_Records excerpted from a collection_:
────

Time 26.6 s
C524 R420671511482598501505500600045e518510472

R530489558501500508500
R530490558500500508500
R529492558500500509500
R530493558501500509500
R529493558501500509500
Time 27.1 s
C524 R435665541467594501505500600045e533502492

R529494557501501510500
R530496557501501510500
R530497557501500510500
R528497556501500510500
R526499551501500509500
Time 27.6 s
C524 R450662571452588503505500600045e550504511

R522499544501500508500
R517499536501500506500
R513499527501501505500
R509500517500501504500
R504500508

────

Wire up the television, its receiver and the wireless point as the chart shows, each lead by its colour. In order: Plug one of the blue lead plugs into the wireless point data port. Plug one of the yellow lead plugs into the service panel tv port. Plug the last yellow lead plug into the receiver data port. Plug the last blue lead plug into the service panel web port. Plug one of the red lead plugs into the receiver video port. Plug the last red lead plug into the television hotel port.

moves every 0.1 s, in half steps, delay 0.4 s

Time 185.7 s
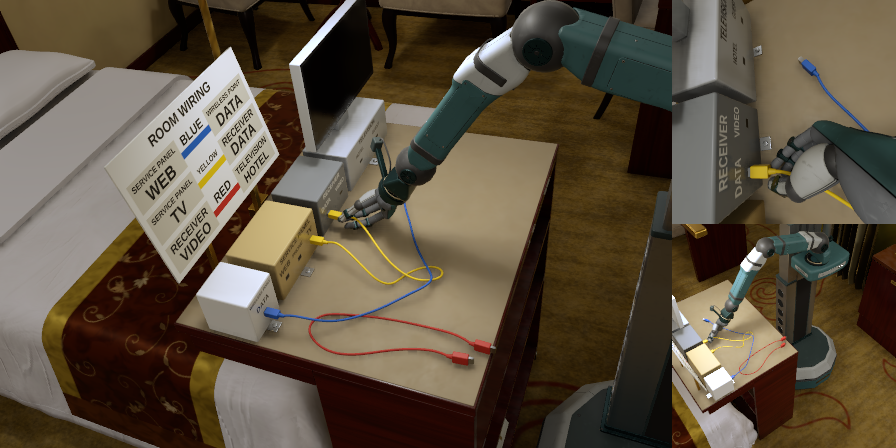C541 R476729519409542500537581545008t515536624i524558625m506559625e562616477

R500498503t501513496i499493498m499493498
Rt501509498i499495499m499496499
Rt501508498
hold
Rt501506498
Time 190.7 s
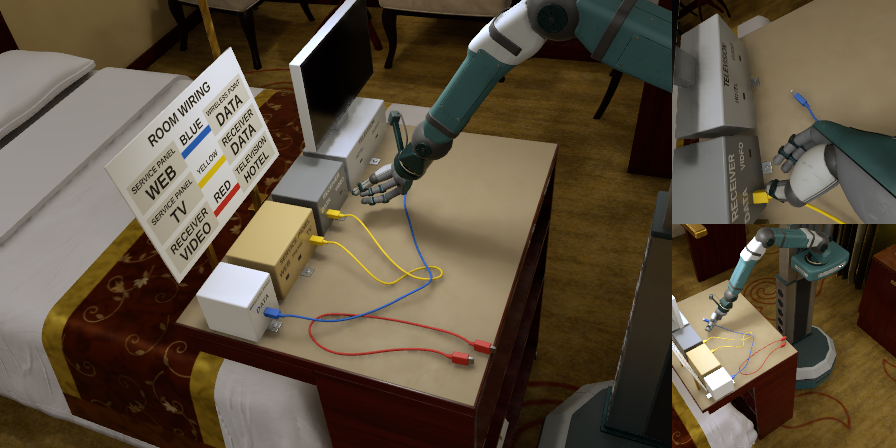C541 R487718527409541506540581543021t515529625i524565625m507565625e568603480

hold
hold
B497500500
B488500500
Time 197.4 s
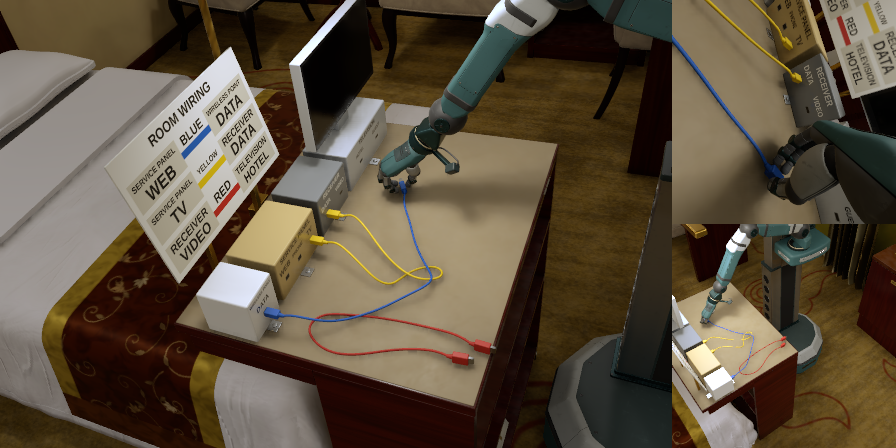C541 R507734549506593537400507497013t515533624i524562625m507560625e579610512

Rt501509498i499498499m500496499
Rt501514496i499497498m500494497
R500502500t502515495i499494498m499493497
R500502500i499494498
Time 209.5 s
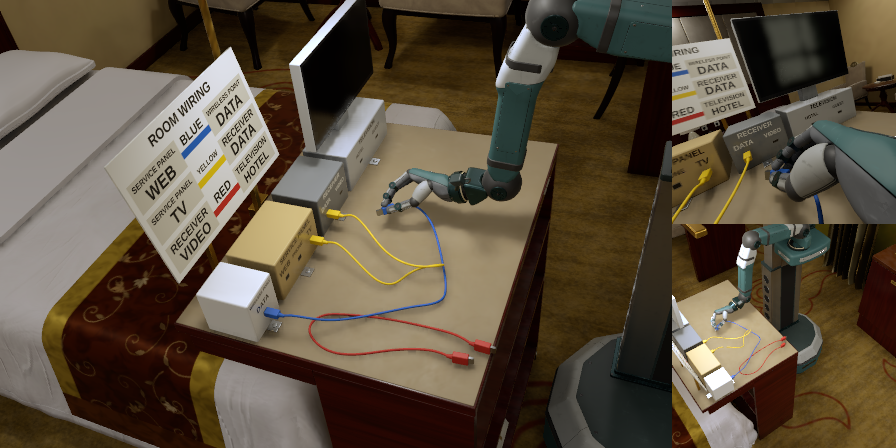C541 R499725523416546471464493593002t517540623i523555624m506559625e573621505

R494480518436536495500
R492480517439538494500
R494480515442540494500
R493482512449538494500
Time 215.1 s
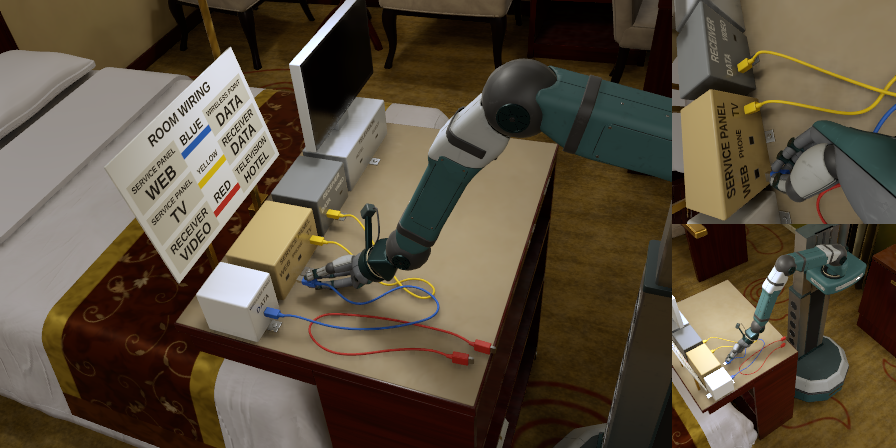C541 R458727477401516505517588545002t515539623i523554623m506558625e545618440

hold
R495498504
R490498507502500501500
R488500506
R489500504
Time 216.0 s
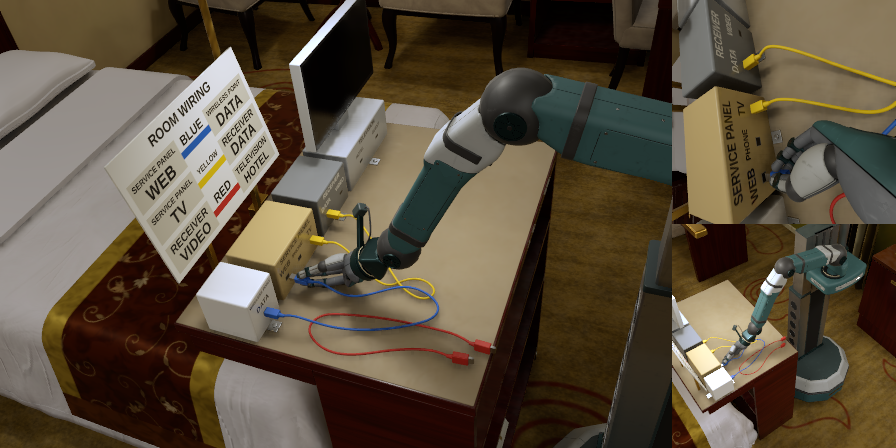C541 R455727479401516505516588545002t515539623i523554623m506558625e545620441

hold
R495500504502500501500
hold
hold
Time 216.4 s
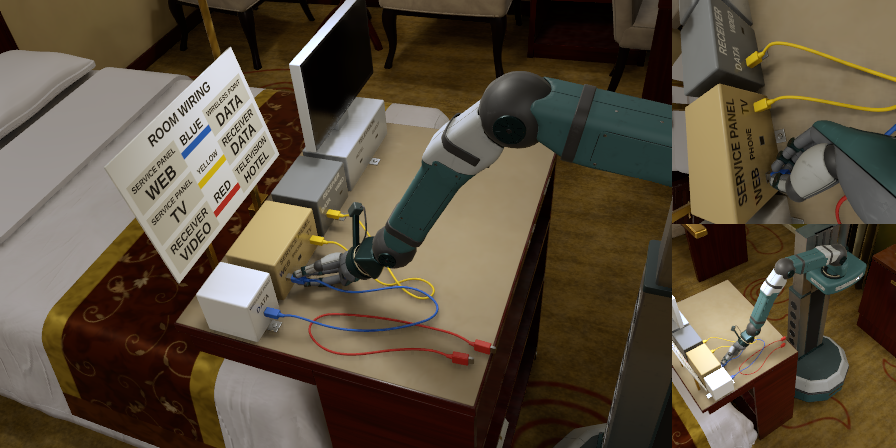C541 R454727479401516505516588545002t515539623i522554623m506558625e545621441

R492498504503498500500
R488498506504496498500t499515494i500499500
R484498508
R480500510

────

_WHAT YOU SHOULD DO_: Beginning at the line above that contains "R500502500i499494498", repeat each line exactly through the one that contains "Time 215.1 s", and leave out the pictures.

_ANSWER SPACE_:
R500502500i499494498
Time 209.5 s
C541 R499725523416546471464493593002t517540623i523555624m506559625e573621505

R494480518436536495500
R492480517439538494500
R494480515442540494500
R493482512449538494500
Time 215.1 s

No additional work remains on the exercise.